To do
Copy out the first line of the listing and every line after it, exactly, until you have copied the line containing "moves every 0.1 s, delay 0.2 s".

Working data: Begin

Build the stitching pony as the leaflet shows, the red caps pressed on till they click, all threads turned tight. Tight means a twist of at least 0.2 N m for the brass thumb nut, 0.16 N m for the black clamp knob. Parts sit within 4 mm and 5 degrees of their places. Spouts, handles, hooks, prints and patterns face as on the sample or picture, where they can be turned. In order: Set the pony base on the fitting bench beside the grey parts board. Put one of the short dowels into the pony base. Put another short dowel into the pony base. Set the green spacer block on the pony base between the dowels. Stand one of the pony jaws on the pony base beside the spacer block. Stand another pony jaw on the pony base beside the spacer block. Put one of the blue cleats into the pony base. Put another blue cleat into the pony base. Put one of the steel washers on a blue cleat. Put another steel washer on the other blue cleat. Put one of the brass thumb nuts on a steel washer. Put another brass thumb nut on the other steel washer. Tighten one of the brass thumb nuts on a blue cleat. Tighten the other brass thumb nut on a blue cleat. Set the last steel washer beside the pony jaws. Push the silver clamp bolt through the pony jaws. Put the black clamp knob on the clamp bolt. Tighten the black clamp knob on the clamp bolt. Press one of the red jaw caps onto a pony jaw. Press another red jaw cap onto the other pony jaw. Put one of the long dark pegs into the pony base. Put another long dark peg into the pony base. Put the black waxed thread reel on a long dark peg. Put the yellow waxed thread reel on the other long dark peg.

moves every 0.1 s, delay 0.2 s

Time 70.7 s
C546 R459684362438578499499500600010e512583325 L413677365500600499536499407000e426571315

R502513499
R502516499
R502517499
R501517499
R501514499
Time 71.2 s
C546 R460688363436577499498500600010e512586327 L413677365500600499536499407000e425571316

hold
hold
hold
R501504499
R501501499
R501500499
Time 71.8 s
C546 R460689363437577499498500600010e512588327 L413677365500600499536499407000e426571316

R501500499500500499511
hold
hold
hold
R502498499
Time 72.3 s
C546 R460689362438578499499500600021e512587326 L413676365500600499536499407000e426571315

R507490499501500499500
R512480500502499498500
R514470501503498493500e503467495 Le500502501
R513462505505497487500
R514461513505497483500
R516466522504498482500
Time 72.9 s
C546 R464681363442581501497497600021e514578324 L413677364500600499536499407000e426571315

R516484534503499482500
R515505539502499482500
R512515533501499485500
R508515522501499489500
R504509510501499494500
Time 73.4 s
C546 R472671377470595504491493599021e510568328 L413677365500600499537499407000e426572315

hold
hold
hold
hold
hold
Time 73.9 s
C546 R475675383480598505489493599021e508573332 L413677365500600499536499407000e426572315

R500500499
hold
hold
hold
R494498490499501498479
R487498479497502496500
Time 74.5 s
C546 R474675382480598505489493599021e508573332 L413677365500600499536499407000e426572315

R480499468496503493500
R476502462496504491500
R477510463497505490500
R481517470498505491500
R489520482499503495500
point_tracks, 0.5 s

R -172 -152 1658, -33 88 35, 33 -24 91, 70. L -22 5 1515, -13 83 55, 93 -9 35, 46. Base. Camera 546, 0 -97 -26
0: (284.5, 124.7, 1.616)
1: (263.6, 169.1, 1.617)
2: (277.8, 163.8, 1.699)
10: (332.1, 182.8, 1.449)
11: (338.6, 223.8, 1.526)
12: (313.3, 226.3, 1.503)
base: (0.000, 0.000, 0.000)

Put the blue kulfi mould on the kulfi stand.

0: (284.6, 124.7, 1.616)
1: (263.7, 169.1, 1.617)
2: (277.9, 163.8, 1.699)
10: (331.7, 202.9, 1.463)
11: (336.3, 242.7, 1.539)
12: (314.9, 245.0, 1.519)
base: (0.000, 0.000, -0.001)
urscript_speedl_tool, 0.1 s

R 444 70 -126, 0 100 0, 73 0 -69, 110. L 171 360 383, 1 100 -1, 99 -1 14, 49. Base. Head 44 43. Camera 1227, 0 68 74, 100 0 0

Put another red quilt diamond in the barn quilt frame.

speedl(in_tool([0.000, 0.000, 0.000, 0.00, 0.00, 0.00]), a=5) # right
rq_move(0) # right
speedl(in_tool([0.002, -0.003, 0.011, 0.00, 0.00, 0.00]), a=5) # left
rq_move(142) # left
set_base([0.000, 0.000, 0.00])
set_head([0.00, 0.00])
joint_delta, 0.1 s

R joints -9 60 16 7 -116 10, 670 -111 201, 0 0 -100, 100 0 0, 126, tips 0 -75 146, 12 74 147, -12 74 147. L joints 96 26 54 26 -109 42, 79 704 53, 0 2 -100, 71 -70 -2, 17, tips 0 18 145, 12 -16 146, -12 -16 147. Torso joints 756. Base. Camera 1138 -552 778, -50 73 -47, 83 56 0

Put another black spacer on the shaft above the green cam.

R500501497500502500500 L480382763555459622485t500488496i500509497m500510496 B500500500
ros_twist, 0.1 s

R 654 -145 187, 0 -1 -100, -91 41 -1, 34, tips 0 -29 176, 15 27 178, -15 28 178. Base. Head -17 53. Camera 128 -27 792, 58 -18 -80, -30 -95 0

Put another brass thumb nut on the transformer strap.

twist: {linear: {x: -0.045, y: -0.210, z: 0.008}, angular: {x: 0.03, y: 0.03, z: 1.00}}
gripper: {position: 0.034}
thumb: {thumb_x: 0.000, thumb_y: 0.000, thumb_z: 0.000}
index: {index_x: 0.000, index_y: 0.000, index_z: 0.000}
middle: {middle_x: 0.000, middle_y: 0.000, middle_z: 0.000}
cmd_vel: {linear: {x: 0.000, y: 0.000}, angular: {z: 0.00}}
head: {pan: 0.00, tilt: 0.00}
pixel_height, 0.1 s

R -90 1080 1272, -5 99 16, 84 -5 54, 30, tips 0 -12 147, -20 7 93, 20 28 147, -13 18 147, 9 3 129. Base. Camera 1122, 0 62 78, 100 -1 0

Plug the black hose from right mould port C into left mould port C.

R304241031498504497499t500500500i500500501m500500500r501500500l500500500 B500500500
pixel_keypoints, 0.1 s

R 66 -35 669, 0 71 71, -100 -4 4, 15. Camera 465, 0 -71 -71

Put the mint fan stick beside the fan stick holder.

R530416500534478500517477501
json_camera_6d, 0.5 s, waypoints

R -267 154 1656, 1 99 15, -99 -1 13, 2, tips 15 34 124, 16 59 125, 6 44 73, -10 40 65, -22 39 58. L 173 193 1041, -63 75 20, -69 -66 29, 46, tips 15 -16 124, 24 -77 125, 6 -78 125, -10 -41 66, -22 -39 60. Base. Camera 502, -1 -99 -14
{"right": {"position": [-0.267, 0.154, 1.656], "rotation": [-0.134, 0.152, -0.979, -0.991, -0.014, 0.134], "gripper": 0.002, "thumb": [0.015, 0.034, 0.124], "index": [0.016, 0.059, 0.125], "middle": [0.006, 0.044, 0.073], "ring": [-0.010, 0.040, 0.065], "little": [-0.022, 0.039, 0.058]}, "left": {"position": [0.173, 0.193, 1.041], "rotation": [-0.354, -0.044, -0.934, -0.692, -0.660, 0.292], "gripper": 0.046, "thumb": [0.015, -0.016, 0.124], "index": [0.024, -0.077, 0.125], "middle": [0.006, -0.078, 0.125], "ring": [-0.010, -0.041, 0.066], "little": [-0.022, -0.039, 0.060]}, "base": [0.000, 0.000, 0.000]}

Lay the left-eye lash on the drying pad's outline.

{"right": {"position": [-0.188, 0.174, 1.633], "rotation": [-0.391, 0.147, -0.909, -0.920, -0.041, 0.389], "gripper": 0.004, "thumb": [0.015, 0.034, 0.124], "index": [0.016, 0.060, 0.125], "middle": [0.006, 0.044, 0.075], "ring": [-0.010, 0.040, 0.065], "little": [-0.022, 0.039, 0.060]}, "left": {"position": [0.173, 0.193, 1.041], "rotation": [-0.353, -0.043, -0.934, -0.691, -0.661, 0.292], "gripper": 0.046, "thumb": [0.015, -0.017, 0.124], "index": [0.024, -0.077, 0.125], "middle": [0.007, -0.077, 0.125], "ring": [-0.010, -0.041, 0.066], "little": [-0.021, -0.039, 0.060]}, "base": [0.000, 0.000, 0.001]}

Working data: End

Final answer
Build the stitching pony as the leaflet shows, the red caps pressed on till they click, all threads turned tight. Tight means a twist of at least 0.2 N m for the brass thumb nut, 0.16 N m for the black clamp knob. Parts sit within 4 mm and 5 degrees of their places. Spouts, handles, hooks, prints and patterns face as on the sample or picture, where they can be turned. In order: Set the pony base on the fitting bench beside the grey parts board. Put one of the short dowels into the pony base. Put another short dowel into the pony base. Set the green spacer block on the pony base between the dowels. Stand one of the pony jaws on the pony base beside the spacer block. Stand another pony jaw on the pony base beside the spacer block. Put one of the blue cleats into the pony base. Put another blue cleat into the pony base. Put one of the steel washers on a blue cleat. Put another steel washer on the other blue cleat. Put one of the brass thumb nuts on a steel washer. Put another brass thumb nut on the other steel washer. Tighten one of the brass thumb nuts on a blue cleat. Tighten the other brass thumb nut on a blue cleat. Set the last steel washer beside the pony jaws. Push the silver clamp bolt through the pony jaws. Put the black clamp knob on the clamp bolt. Tighten the black clamp knob on the clamp bolt. Press one of the red jaw caps onto a pony jaw. Press another red jaw cap onto the other pony jaw. Put one of the long dark pegs into the pony base. Put another long dark peg into the pony base. Put the black waxed thread reel on a long dark peg. Put the yellow waxed thread reel on the other long dark peg.

moves every 0.1 s, delay 0.2 s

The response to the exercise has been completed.